A photograph of a people inside David Komander's office. We are looking through the glass from the corridor. Two people are standing behind Komander and watching what he is doing on the computer.

Credit: Jacinta Moore

This chance discovery meant he could use cryo-EM, which wouldn’t work for a molecule as small as a single PINK1, to solve the protein’s physical structure. The team had their answer.

The previously published structures of PINK1 were no mistake – they were different forms that the protein takes at various stages of its activation process. But there was a catch. All of this experimental work had been done using PINK1 derived from insects. To understand the implications of their findings for humans with Parkinson’s, they would have to investigate whether their findings extended to the human version of the protein.

Komander and his team turned to AlphaFold. “We had these new structures and, at the time, we were the only people on the planet to know what PINK1 looks like during activation,” says Komander. So they used AlphaFold to call up its prediction for the structure of human-sourced PINK1, and moments later there it was on the screen. It was “completely shocking” how accurate the AlphaFold predictions were, he says.

Later, when Gan put two protein sequences into AlphaFold to predict the structure of a PINK1 dimer in humans, the result was almost indistinguishable from his experimental work with the insect protein. “That dimer was basically showing exactly how these two proteins interact so that they can act and work together to form some of these complexes that we had seen,” says Komander.

We can start to think about, 'What kind of drugs do we have to develop to fix the protein, rather than just deal with the fact that it's broken'

David Komander

This close alignment between several experimental results and AlphaFold’s predicted structures gave the team confidence that the AI system could deliver meaningful knowledge beyond their empirical work. They went on to use AlphaFold to model what effect certain mutations would have on the formation of the dimer – to explore how those mutations might lead to Parkinson’s, and their suspicions were confirmed.
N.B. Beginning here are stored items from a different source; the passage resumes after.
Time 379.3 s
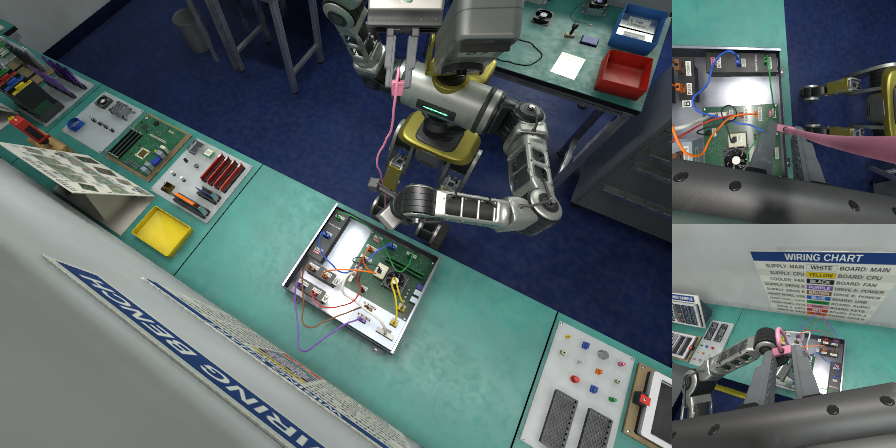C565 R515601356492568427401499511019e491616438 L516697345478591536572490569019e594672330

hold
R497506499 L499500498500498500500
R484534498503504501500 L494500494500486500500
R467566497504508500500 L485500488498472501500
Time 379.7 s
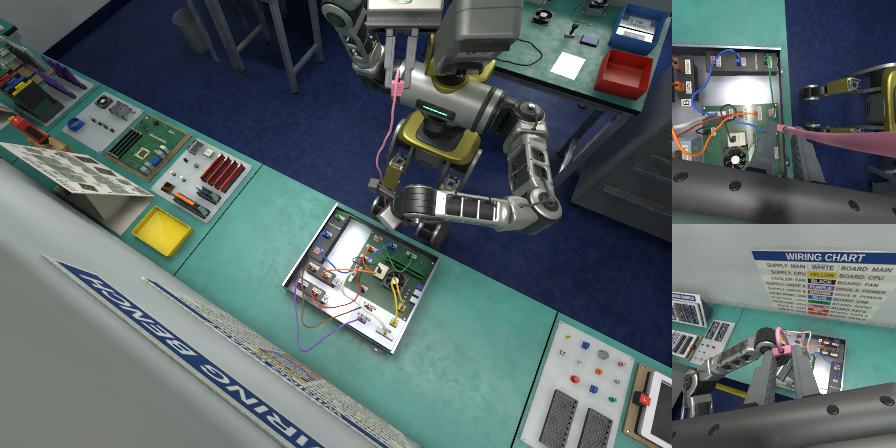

“We were able to immediately generate some real insights for people who have these particular mutations,” says Komander. These insights could ultimately lead to new treatments. "We can start to think about, 'What kind of drugs do we have to develop to fix the protein, rather than just deal with the fact that it's broken,'" says Komander.
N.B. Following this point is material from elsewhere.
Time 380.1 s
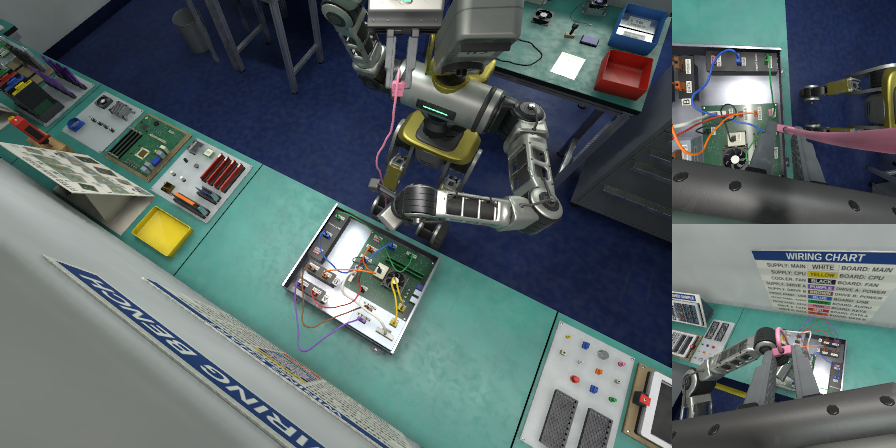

They submitted their findings on the activation mechanism of PINK1 to the journal Nature in August 2021 and the paper was accepted in early December 2021. It turned out that researchers at the Trempe Lab in Montreal, Canada, had arrived at similar conclusions, and when that team's paper was published in December 2021, the WEHI authors had to fast-track final revisions. “We were told to finish the paper three days before Christmas, so that it could be published in 2021,” says Komander. “It was a brutal timeline.”
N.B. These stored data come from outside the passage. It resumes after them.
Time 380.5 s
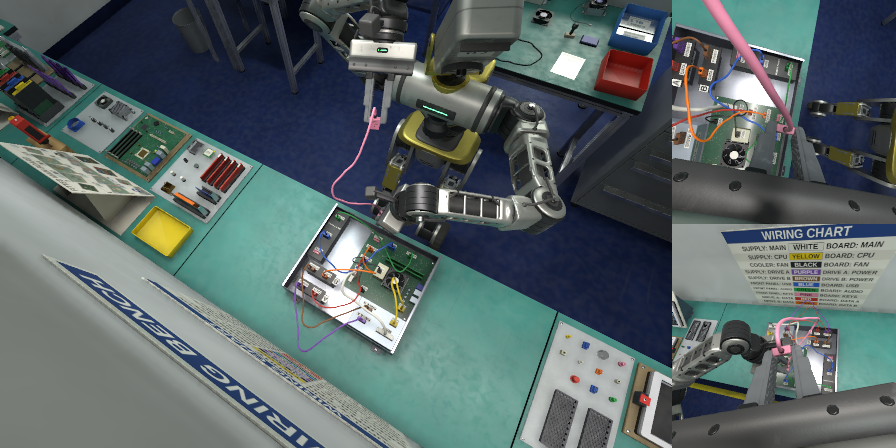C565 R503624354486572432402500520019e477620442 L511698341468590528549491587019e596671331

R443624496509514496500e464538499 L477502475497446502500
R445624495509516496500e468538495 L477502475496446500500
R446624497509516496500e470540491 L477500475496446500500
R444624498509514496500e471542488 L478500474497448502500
David Komander showing his colleagues work on his computer screen. He looks very pleased with the work.

Credit: Jacinta Moore

In the end, these high-profile papers came out within weeks of each other, both contributing vital insights into the molecular basis of Parkinson’s.

Plenty of questions remain for researchers in the field, of course, and AlphaFold is freely available to help them reach some of the answers. For example, Sylvie Callegari, a senior postdoctoral researcher in Komander’s lab, has used AlphaFold to find the structure of a large protein called VPS13C – known to cause Parkinson’s – by piecing together smaller fragments of protein.

“Now, we can start asking different questions,” she says. “Instead of ‘What does it look like?’ we can start asking, ‘How does it work?’, ‘How do mutations in this protein cause disease?'"

One of the many goals of AlphaFold is to accelerate medical research, and it is also being applied at WEHI to the gene sequences of people with early-onset Alzheimer’s to allow researchers to investigate the causes of individual cases. “AlphaFold allows us to do that based on fantastic and correct human models,” says Komander. “That is very powerful.”